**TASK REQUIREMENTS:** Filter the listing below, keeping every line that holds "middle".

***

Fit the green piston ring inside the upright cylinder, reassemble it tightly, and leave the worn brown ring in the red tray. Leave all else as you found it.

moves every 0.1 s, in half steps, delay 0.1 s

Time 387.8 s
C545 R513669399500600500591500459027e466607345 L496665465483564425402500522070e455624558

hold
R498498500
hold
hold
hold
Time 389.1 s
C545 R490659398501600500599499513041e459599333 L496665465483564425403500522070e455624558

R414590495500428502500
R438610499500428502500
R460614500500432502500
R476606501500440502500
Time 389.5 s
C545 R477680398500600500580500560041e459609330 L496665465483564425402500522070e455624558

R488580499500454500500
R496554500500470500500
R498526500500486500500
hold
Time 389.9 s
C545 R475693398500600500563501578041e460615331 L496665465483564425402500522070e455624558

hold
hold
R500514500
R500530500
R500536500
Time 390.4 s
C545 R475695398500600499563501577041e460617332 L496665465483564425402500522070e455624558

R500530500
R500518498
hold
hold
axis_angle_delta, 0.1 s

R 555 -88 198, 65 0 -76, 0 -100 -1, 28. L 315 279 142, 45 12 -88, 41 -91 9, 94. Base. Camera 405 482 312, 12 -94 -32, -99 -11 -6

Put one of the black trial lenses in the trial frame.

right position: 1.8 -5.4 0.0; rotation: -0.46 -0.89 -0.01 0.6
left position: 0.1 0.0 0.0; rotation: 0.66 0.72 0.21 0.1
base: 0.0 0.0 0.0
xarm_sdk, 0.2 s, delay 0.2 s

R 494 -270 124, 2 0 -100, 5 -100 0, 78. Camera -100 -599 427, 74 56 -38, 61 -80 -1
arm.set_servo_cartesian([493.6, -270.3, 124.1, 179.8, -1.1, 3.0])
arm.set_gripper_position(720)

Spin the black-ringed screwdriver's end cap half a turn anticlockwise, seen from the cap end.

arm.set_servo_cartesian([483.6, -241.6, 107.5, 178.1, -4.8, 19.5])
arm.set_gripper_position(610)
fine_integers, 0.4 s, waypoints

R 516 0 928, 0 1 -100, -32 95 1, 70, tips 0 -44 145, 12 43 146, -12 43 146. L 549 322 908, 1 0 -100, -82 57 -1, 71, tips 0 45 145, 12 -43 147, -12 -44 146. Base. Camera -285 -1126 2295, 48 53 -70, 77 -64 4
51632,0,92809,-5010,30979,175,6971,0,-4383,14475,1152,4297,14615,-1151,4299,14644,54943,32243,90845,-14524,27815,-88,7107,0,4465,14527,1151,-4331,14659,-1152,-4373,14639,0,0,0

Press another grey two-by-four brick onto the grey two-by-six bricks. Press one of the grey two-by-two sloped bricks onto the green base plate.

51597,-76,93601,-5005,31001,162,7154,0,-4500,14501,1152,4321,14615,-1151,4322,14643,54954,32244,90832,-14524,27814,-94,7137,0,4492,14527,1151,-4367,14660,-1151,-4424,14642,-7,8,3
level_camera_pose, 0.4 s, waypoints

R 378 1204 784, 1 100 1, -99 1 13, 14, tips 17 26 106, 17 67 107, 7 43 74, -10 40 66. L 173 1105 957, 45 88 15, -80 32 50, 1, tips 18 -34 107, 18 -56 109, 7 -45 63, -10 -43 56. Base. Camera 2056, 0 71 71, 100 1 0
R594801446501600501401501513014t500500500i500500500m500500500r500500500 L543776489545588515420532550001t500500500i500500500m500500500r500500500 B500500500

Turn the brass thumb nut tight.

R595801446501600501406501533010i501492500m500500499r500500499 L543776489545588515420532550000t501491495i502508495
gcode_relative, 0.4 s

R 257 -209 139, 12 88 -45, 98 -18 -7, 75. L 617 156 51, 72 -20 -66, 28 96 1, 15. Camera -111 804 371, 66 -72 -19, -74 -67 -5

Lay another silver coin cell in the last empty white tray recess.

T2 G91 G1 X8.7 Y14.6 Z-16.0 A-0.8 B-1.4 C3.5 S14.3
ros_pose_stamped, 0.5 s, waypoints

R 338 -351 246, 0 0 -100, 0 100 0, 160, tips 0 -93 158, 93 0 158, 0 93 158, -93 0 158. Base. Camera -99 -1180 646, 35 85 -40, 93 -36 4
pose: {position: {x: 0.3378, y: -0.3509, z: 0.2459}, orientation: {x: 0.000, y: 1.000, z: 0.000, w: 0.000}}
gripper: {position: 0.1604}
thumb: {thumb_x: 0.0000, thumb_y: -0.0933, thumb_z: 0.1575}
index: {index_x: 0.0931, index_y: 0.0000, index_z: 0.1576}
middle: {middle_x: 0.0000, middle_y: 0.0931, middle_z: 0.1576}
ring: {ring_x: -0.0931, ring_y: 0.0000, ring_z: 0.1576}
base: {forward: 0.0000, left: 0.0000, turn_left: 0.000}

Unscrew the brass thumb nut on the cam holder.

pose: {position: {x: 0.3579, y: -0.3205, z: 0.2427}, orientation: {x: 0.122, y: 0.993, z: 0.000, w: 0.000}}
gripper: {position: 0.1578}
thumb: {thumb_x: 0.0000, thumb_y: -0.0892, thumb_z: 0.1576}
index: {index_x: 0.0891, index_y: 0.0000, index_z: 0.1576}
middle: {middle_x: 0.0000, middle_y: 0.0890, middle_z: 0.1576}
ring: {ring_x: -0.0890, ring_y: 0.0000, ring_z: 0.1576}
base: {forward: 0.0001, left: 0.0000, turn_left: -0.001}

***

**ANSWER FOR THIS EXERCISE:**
middle: {middle_x: 0.0000, middle_y: 0.0931, middle_z: 0.1576}
middle: {middle_x: 0.0000, middle_y: 0.0890, middle_z: 0.1576}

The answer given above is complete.